DiveMaster(models, init.params, param.ranges, main.samp,
           tot.pop=(100*(divsamplenum(main.samp,2)[1])), numit=10^5,
           varleft=1e-8, subsizes=6, dssamps=list(), nrf=1, minrarefac=1,
           NResamples=1000, minplaus=10,
           precision.lv=c(0.0001, 0.005, 0.005), plaus.pen=500,
           crit.wts=c(1.0, 1.0, 1.0, 1.0), fitloops=2, numpred=5)

Arguments

`models`	list of models; each model is written as a function: function(x, params) { with(as.list(params), <function of params>)}. Examples are given in the ModelSet data file as part of the DivE package.
`init.params`	list of matrices of initial seed model parameters. For each matrix, each row represents a given parameter set; each column represents a parameter value.
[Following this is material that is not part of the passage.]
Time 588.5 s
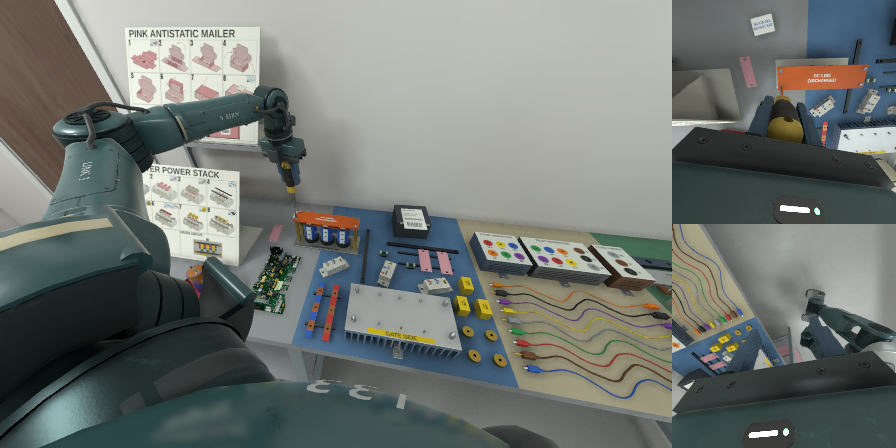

Column names must match parameter names (params) in the corresponding model in the list `models`. Examples are given in the ParamSeeds data file as part of the DivE package.
`param.ranges`	list of matrices of lower and upper model parameters bounds. Used for the modFit function. The first and second row corresponds to the lower and upper bounds respectively; each column represents a parameter value. Column names must match parameter names (params) in the corresponding model in the list `models`. Examples are given in the param.ranges data file as part of the DivE package.
`main.samp`	the main sample, either as a 2-column data.frame (species ID, count of species), or a vector of species IDs.
`tot.pop`	total population (integer); default set to 100x the `main.samp` size.
`numit`	control argument passed to optimisation routine; the maximum number of iterations that modFit will perform. See `modFit` for details.
`varleft`	control argument passed to optimisation routine; see `modFit` for details.
`subsizes`	either number of nested subsamples (integer, must be 2 or greater), or a vector of nested sample lengths. If the former, then the vector of sample lengths will be created using the divsamplenum function.
`dssamps`	list of user specified rarefaction data divsubsamples objects. The length of each component vector of each object in the list must correspond to the vector of nested sample lengths (as defined by the user in `subsizes`).
`nrf`	difference between lengths of successive rarefaction datapoints.
`minrarefac`	minimum rarefaction x-axis value. This argument is not used if list of divsubsamples object is specified in `dssamps`.
`NResamples`	number of resamples used to calculate the rarefaction data. This parameter is not used if list of divsubsamples object is specified in `dssamps`.
`minplaus`	lower x-axis bound for plausibility check.
`precision.lv`	vector of precision level values for each criterion: 1. discrepancy – mean percentage error between rarefaction data points and model predicion, 2. Sample accuracy – percentage error between observed diversity of full rarefaction data and estimated diversity of full data from subsample, 3. local similarity. The scores for each criteria are defined as 1 + (multiples of bin sizes)
`plaus.pen`	penalty score for breaking the plausibility criterion: a model fit should be monotonically increasing and should have a slowing rate of species accumulation.
`crit.wts`	vector of weights of each of the four scoring criteria – fit, accuracy, similarity, plausibility. Default is c(1,1,1,1).
`fitloops`	number of fitting rounds performed for each model. In each round of fitting, the initial seed parameter values for each model will be the fitted parameters of the previous fitting run. This parameter has a significant impact on the computational time. The ‘sweet spot’ is 2.
`numpred`	number of topscoring models used for diversity prediction. Default is 5.

Details

This is the master function of the DivE estimator. The default operation is a combination of four steps. 1. Generate a list of nested samples lengths from the main sample. 2. For each nested subsample, generate a vector of rarefaction data and their associated mean species diversity. 3. Fit to the generated data a set of models. 4. Evaluate the fits according to the DivE diversity estimation methodology and compare the scores across models and fitting criteria.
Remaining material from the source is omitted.